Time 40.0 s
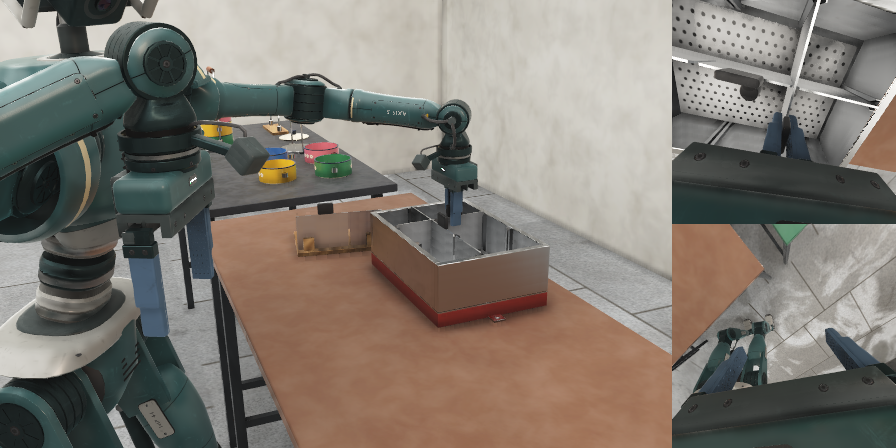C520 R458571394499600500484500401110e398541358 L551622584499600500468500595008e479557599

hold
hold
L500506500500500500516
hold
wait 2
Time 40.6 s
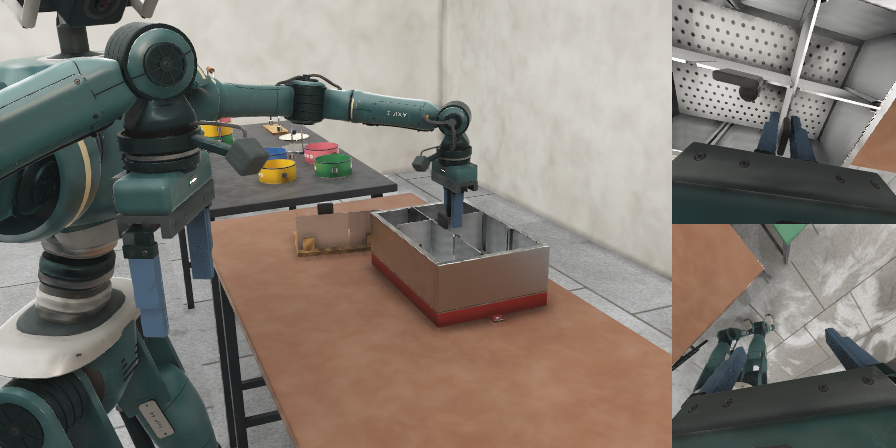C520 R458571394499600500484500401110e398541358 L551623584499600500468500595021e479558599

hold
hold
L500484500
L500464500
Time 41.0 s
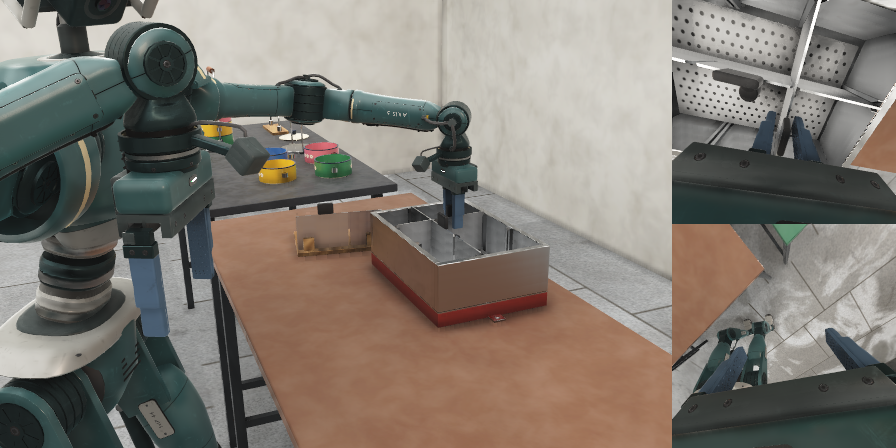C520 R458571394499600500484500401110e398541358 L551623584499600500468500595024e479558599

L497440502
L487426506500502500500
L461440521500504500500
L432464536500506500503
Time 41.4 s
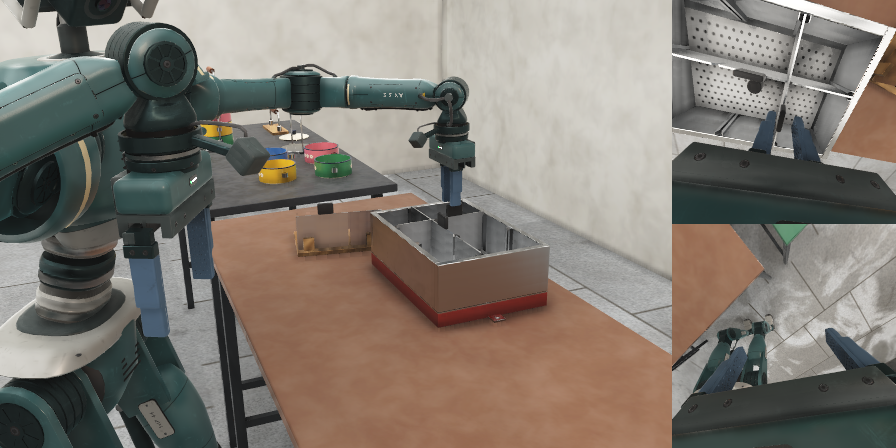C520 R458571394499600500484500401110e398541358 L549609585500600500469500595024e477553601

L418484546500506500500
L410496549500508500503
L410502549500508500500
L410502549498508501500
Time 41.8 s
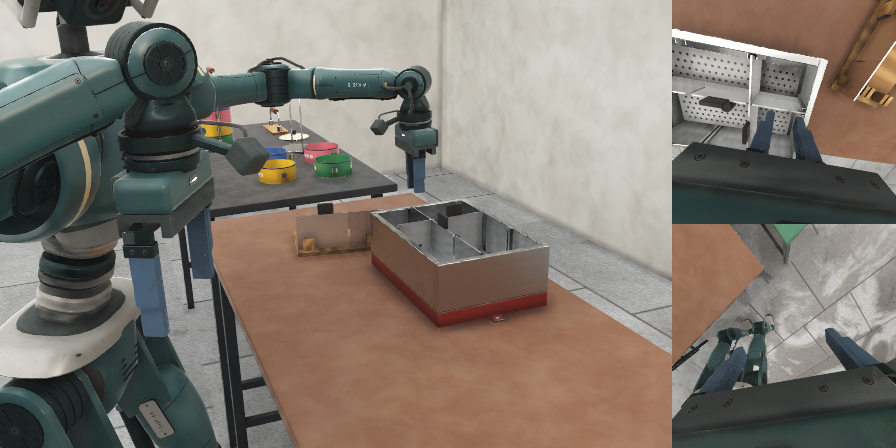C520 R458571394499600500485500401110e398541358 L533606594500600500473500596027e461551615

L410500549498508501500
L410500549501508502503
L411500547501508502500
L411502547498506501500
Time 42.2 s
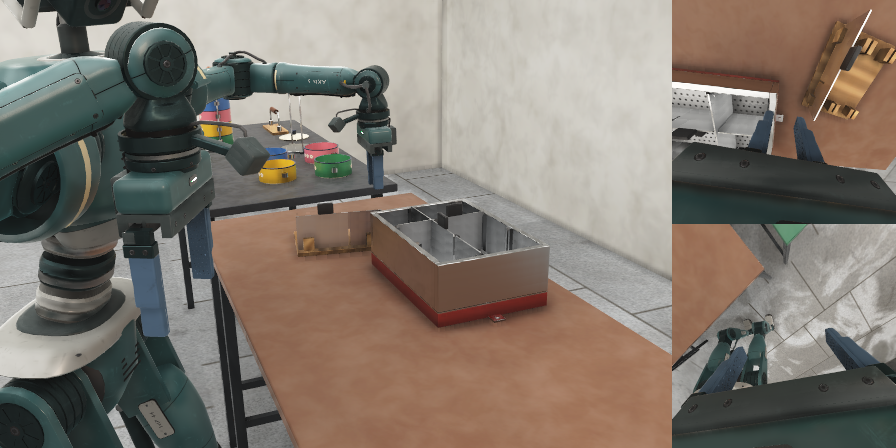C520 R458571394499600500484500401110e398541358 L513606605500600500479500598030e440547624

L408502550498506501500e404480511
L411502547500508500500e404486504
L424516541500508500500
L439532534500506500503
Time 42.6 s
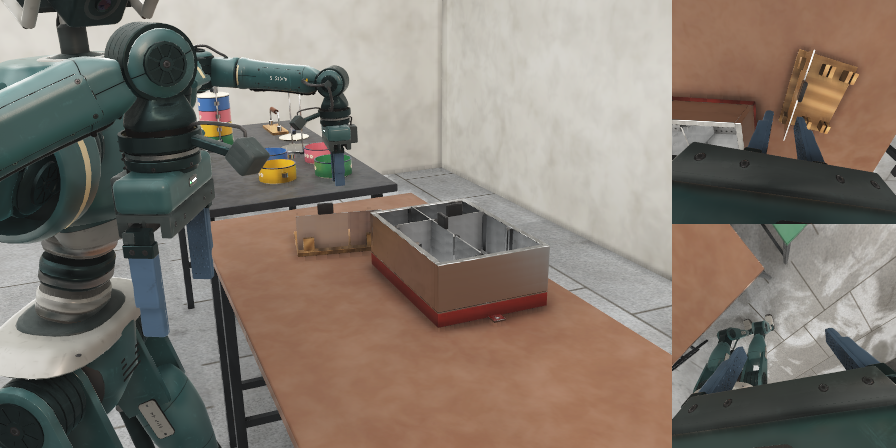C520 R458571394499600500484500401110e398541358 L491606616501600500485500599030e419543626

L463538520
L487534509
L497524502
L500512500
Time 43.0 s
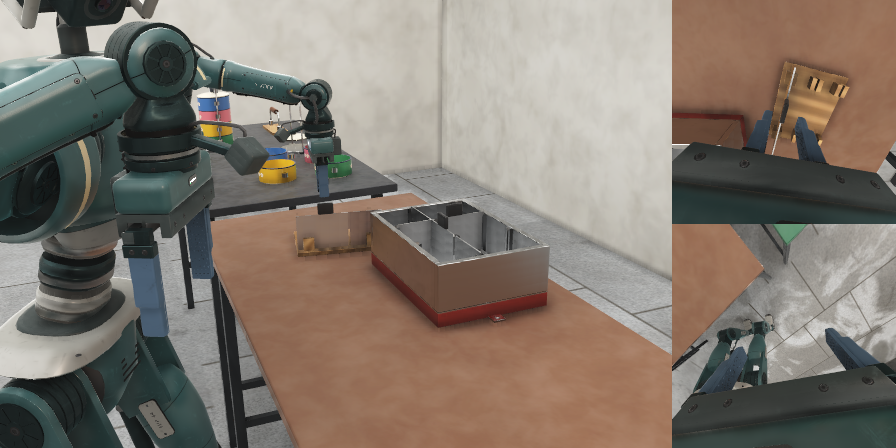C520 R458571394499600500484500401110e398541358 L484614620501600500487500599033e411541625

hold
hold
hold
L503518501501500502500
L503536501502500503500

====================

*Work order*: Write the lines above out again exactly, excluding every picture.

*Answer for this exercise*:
Time 40.0 s
C520 R458571394499600500484500401110e398541358 L551622584499600500468500595008e479557599

hold
hold
L500506500500500500516
hold
wait 2
Time 40.6 s
C520 R458571394499600500484500401110e398541358 L551623584499600500468500595021e479558599

hold
hold
L500484500
L500464500
Time 41.0 s
C520 R458571394499600500484500401110e398541358 L551623584499600500468500595024e479558599

L497440502
L487426506500502500500
L461440521500504500500
L432464536500506500503
Time 41.4 s
C520 R458571394499600500484500401110e398541358 L549609585500600500469500595024e477553601

L418484546500506500500
L410496549500508500503
L410502549500508500500
L410502549498508501500
Time 41.8 s
C520 R458571394499600500485500401110e398541358 L533606594500600500473500596027e461551615

L410500549498508501500
L410500549501508502503
L411500547501508502500
L411502547498506501500
Time 42.2 s
C520 R458571394499600500484500401110e398541358 L513606605500600500479500598030e440547624

L408502550498506501500e404480511
L411502547500508500500e404486504
L424516541500508500500
L439532534500506500503
Time 42.6 s
C520 R458571394499600500484500401110e398541358 L491606616501600500485500599030e419543626

L463538520
L487534509
L497524502
L500512500
Time 43.0 s
C520 R458571394499600500484500401110e398541358 L484614620501600500487500599033e411541625

hold
hold
hold
L503518501501500502500
L503536501502500503500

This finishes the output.